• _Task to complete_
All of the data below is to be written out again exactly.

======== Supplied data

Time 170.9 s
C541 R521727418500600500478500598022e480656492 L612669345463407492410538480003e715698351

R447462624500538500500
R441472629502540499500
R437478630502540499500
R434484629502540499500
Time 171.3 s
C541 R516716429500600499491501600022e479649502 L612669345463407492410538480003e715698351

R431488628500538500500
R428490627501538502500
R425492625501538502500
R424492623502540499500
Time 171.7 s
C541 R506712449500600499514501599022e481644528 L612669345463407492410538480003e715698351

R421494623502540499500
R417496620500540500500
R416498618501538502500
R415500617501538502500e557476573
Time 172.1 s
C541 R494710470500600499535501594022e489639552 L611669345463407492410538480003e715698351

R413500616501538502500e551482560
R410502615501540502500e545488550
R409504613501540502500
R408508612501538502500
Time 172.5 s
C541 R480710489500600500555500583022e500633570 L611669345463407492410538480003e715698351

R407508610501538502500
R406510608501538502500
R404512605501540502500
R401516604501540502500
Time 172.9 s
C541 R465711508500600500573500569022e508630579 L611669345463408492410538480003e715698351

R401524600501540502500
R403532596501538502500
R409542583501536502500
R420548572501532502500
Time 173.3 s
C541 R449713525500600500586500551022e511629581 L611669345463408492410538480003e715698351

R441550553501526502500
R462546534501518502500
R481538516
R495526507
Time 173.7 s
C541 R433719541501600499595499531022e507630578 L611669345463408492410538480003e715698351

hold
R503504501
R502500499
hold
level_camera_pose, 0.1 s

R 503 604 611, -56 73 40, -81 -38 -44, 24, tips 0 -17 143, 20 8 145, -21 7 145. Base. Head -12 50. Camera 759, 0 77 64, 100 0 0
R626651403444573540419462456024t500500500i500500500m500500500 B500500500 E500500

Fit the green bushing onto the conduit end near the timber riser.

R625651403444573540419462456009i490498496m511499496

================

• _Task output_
Time 170.9 s
C541 R521727418500600500478500598022e480656492 L612669345463407492410538480003e715698351

R447462624500538500500
R441472629502540499500
R437478630502540499500
R434484629502540499500
Time 171.3 s
C541 R516716429500600499491501600022e479649502 L612669345463407492410538480003e715698351

R431488628500538500500
R428490627501538502500
R425492625501538502500
R424492623502540499500
Time 171.7 s
C541 R506712449500600499514501599022e481644528 L612669345463407492410538480003e715698351

R421494623502540499500
R417496620500540500500
R416498618501538502500
R415500617501538502500e557476573
Time 172.1 s
C541 R494710470500600499535501594022e489639552 L611669345463407492410538480003e715698351

R413500616501538502500e551482560
R410502615501540502500e545488550
R409504613501540502500
R408508612501538502500
Time 172.5 s
C541 R480710489500600500555500583022e500633570 L611669345463407492410538480003e715698351

R407508610501538502500
R406510608501538502500
R404512605501540502500
R401516604501540502500
Time 172.9 s
C541 R465711508500600500573500569022e508630579 L611669345463408492410538480003e715698351

R401524600501540502500
R403532596501538502500
R409542583501536502500
R420548572501532502500
Time 173.3 s
C541 R449713525500600500586500551022e511629581 L611669345463408492410538480003e715698351

R441550553501526502500
R462546534501518502500
R481538516
R495526507
Time 173.7 s
C541 R433719541501600499595499531022e507630578 L611669345463408492410538480003e715698351

hold
R503504501
R502500499
hold
level_camera_pose, 0.1 s

R 503 604 611, -56 73 40, -81 -38 -44, 24, tips 0 -17 143, 20 8 145, -21 7 145. Base. Head -12 50. Camera 759, 0 77 64, 100 0 0
R626651403444573540419462456024t500500500i500500500m500500500 B500500500 E500500

Fit the green bushing onto the conduit end near the timber riser.

R625651403444573540419462456009i490498496m511499496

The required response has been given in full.